Agreed. I was just trying to understand the challenges of formal verification between running different models. It seems it boils down to more complex TSM code/additional privilege state management vs more code in M-mode.

As per my understanding from your and @wojciechozga's response, the later is easier. But if we can axiomatize hardware implementation and verifying only a subset of TSM functionality is okay, it shouldn't matter. Isn't it ?

gdhh commented 5 months ago

Not necessarily if the non-confidential VMs are run as a nested VM. But TSM does have to some additional H-mode state to enable that.

request from confidential VM are routed through the TSM. (supporting confidential computation has minimal impact on normal VMs.) If this is a correct understanding of your proposal I agree that if we are successful in proving the TSM in our proposed model that proof could be leveraged for the model you have proposed. But I do not think that the current work we are doing would be sufficient to prove the new model. I believe that there would be more work, even though OpenSBI is running separately in M mode.

Agreed. I was just trying to understand the challenges of formal verification between running different models. It seems it boils down to more complex TSM code/additional privilege state management vs more code in M-mode.

I think this is a reasonable summary.

As per my understanding from your and @wojciechozga's response, the later is easier. But if we can axiomatize hardware implementation and verifying only a subset of TSM functionality is okay, it shouldn't matter. Isn't it ?

I believe that by verifying only a subset of TSM functionally you mean that only the functionality that affects TVM. I do not think that this is a good approach. Because the VMs and TVMs would be sharing the same TSM the side channel issue discussed below has to be considered.

If by nested VMs you mean running a second level hypervisor that services all non confidential VMs. That could possibly work (assuming the correct hardware support). However, it is more complex than what we have proposed. The other issue is that unless we change the hardware implementation, the second level hypervisor would possibly have to get services from the TSM.

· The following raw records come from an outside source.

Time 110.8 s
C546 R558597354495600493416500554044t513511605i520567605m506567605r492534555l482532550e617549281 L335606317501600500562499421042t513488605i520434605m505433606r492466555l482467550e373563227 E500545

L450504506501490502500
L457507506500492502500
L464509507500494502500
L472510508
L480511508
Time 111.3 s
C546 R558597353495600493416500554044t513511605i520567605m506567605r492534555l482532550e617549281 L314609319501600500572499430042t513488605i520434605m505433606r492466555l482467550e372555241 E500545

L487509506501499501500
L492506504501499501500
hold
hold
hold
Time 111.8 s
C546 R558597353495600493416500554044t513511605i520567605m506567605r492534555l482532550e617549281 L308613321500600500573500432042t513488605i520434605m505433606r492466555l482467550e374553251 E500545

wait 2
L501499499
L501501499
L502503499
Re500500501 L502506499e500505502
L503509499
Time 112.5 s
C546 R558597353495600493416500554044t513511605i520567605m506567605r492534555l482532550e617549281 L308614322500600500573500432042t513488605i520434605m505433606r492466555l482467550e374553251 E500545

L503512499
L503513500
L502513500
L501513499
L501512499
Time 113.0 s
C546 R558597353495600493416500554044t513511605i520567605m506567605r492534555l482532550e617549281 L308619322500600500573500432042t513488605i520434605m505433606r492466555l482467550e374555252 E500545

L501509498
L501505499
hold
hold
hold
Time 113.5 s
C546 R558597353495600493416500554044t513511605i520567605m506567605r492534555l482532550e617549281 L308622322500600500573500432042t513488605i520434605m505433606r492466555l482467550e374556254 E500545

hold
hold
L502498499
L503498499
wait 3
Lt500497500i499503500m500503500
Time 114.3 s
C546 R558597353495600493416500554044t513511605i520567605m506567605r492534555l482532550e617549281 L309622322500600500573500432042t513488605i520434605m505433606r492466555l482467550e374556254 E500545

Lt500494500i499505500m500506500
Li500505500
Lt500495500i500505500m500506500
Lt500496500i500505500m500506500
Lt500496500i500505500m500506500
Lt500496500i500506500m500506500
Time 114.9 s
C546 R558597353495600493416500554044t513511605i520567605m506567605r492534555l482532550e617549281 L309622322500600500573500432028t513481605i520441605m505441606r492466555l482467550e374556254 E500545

In addition to proof complexity, once the TSM is servicing anyone other than TVMs we open up the possibility of side channels. In particular we would have to show that there is no way to leak information between the TVS and the VMs (or second level hypervisor). Essentially, you need to show that nothing the VMs do will influence the TVMs and that none of the VM request will be influenced by the TVMs. I believe that it is possible to build a system with this approach where this is true. But it puts an additional architecture and proof burden on the system that the approach we have proposed does not have. The TSM only services one call from the VMs. That call results in the VM either being terminated because it fails attestation or becoming a TVM. Properly chosen cryptographic algorithms and key length (and key material) means that try fail semantics to break into the system would take too long to be practical.

Our current proof approach is not without side channel issues. We have to show that TVMs do not leak information to one another because they share the same TSM. Our approach to this might also work for an approach where the TSM services both, but that is a complexity we are avoiding. My statement on the required additional proof work is only an observation of the amount of work to be done and not a judgement as to whether it can be done. We are still in the process of proving the current approach so we do not know whether we will be successful, but we suspect so. We want to add some additional capabilities but not until we have a proven base.

gdhh commented 4 months ago

I reviewed the changes an made a few minor corrections for clarity.